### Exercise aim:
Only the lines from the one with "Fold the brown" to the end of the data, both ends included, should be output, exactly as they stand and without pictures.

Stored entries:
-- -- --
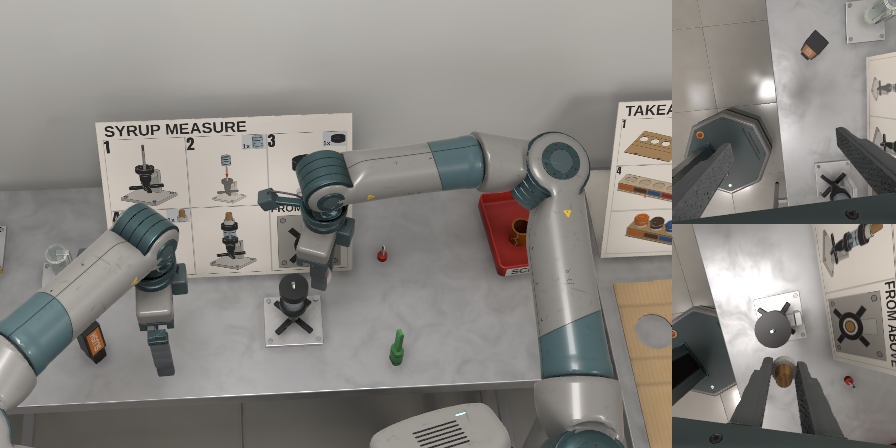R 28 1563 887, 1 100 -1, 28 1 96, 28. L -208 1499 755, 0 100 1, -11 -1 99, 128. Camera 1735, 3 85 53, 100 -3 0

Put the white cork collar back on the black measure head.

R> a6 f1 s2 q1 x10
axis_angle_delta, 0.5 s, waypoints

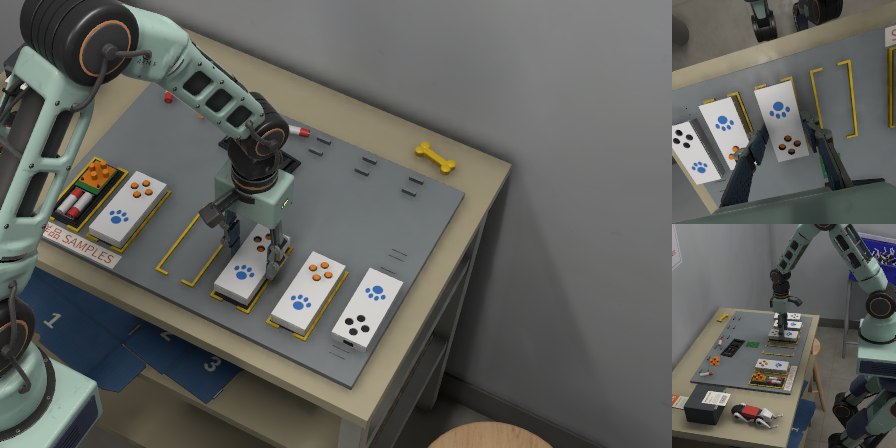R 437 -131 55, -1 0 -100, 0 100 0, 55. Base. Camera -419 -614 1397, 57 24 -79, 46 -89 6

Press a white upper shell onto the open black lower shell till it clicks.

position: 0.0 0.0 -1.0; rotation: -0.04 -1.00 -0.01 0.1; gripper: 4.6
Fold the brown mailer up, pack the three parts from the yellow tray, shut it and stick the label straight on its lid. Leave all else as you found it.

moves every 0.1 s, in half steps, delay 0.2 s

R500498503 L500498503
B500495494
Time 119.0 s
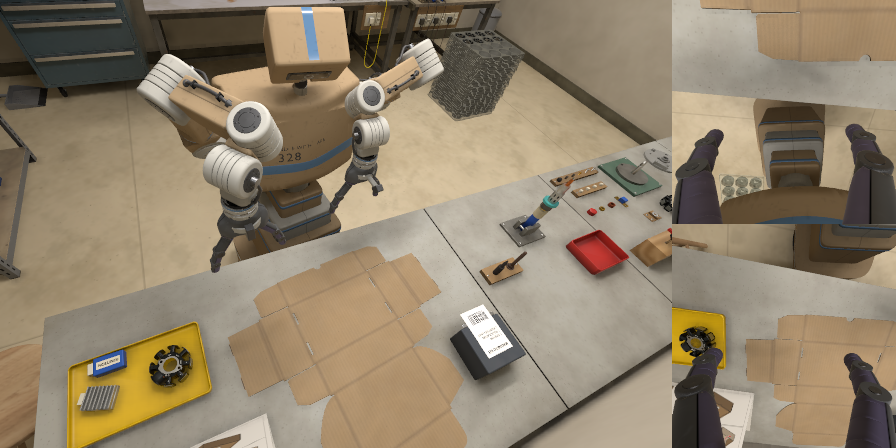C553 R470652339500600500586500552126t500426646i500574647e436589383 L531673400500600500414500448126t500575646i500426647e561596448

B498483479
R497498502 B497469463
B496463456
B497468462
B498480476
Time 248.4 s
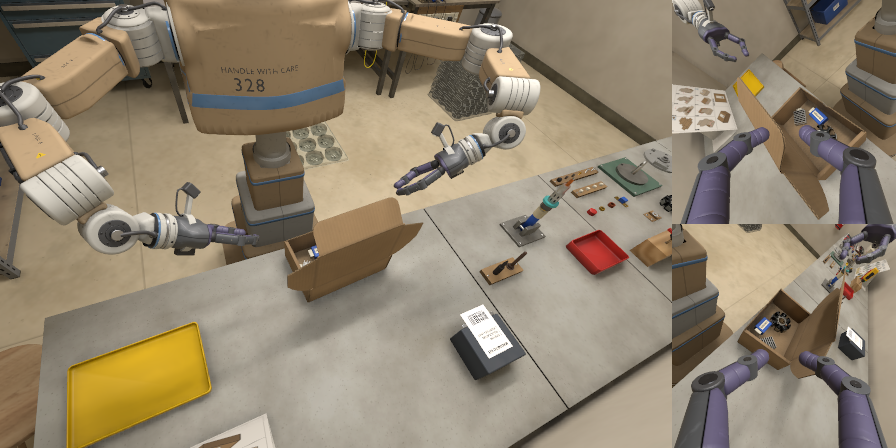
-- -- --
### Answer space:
Fold the brown mailer up, pack the three parts from the yellow tray, shut it and stick the label straight on its lid. Leave all else as you found it.

moves every 0.1 s, in half steps, delay 0.2 s

R500498503 L500498503
B500495494
Time 119.0 s
C553 R470652339500600500586500552126t500426646i500574647e436589383 L531673400500600500414500448126t500575646i500426647e561596448

B498483479
R497498502 B497469463
B496463456
B497468462
B498480476
Time 248.4 s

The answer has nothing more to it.